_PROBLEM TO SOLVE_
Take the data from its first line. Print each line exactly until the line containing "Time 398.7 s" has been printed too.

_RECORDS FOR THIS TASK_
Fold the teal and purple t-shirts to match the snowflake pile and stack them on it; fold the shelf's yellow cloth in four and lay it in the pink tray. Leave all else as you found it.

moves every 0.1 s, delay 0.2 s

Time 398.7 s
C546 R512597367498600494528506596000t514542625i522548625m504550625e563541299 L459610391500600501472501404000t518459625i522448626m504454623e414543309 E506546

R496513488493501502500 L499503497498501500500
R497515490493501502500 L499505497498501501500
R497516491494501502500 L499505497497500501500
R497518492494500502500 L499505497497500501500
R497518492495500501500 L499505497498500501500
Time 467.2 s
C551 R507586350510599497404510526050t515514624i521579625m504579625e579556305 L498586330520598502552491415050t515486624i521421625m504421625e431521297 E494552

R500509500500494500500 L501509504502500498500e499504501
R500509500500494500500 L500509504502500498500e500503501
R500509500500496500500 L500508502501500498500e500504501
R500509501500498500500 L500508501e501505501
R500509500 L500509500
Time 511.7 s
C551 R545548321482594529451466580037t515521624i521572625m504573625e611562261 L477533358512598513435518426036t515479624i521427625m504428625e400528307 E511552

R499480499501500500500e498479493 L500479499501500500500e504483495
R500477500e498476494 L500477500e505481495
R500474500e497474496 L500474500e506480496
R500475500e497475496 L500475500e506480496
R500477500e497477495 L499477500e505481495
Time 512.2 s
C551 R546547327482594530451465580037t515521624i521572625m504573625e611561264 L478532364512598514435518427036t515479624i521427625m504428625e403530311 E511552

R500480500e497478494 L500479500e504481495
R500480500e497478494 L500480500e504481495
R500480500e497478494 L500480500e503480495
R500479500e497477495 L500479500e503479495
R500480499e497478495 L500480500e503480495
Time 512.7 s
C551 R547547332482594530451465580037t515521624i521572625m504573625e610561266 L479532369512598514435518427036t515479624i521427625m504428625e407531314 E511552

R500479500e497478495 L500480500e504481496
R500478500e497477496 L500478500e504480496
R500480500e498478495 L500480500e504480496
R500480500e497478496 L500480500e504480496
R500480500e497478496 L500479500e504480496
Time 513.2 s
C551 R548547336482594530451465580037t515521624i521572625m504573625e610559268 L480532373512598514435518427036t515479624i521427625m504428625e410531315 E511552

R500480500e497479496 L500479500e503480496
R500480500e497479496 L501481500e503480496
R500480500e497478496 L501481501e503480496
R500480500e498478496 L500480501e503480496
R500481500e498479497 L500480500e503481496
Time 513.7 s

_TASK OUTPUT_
Fold the teal and purple t-shirts to match the snowflake pile and stack them on it; fold the shelf's yellow cloth in four and lay it in the pink tray. Leave all else as you found it.

moves every 0.1 s, delay 0.2 s

Time 398.7 s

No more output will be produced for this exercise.